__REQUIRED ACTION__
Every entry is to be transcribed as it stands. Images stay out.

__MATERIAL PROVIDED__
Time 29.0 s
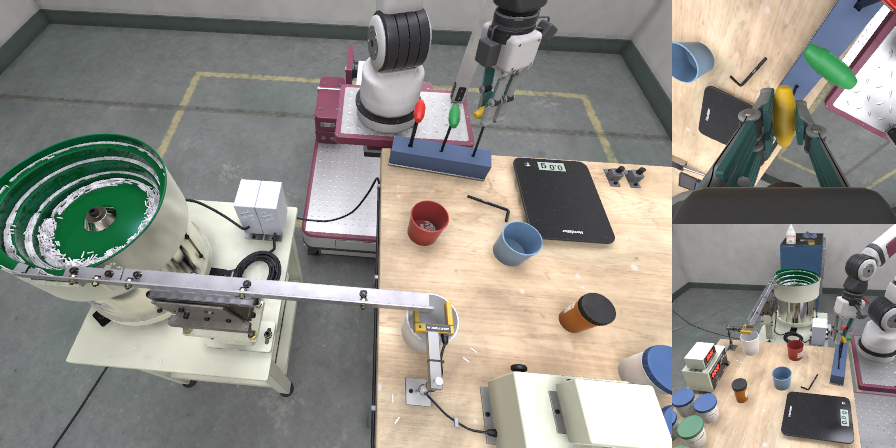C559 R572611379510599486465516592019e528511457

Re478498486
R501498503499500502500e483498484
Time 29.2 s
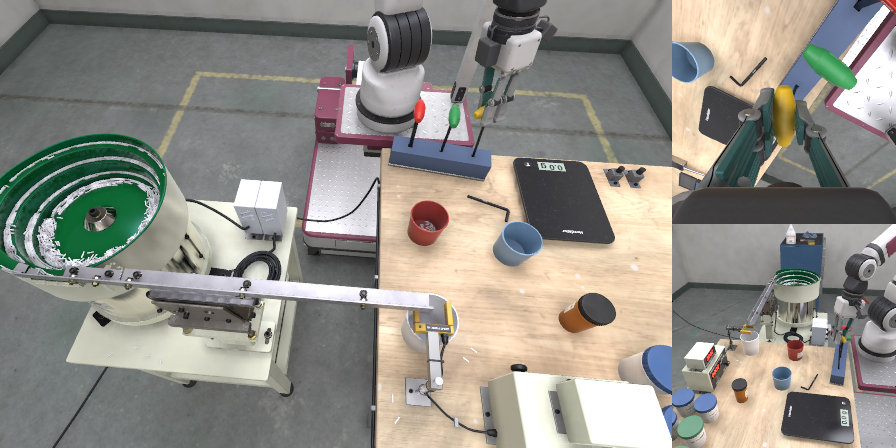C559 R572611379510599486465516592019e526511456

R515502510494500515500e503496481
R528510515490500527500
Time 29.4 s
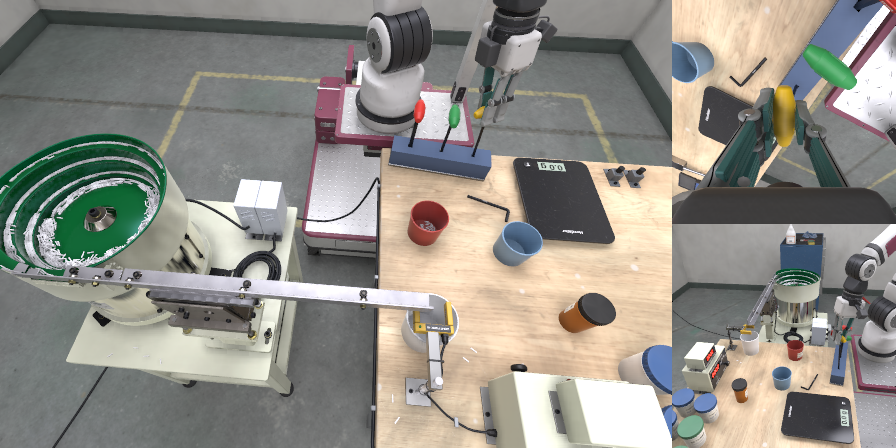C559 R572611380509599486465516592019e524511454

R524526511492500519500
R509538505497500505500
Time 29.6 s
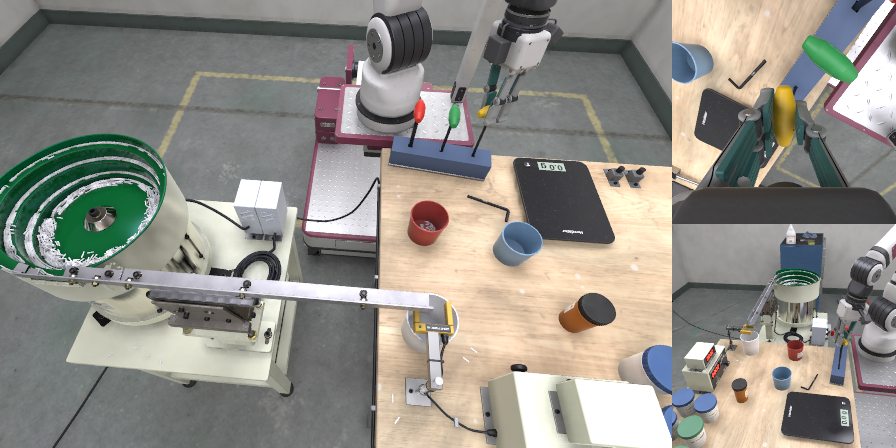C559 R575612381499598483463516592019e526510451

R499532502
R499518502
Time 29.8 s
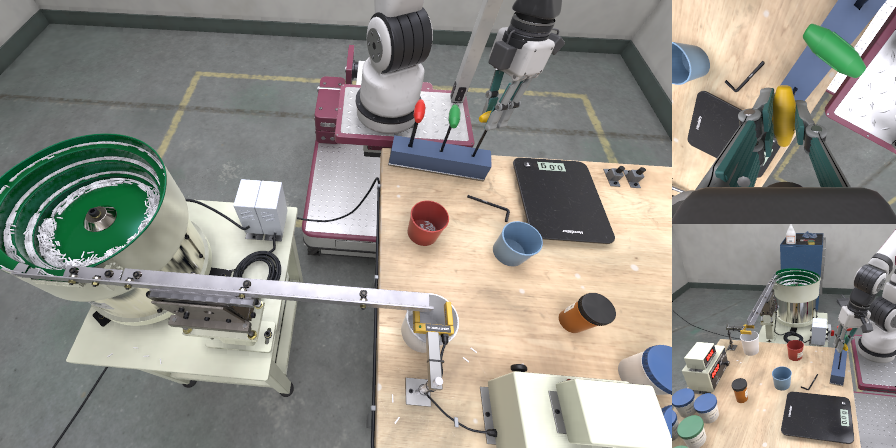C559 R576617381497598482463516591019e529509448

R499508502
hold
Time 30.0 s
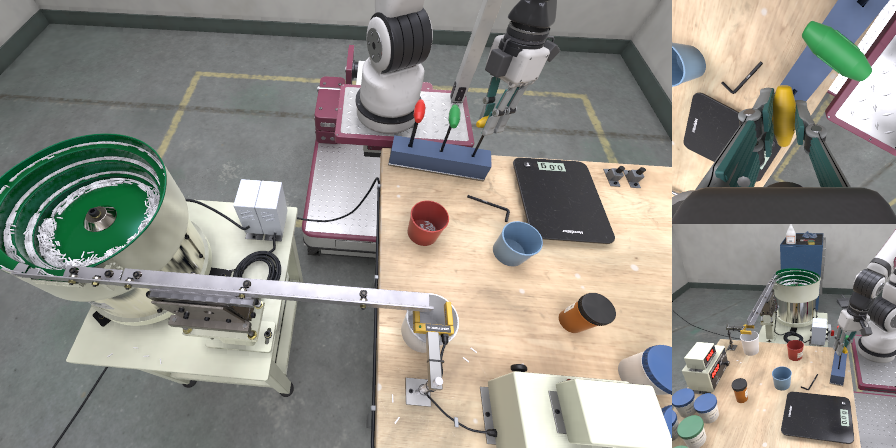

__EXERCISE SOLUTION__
Time 29.0 s
C559 R572611379510599486465516592019e528511457

Re478498486
R501498503499500502500e483498484
Time 29.2 s
C559 R572611379510599486465516592019e526511456

R515502510494500515500e503496481
R528510515490500527500
Time 29.4 s
C559 R572611380509599486465516592019e524511454

R524526511492500519500
R509538505497500505500
Time 29.6 s
C559 R575612381499598483463516592019e526510451

R499532502
R499518502
Time 29.8 s
C559 R576617381497598482463516591019e529509448

R499508502
hold
Time 30.0 s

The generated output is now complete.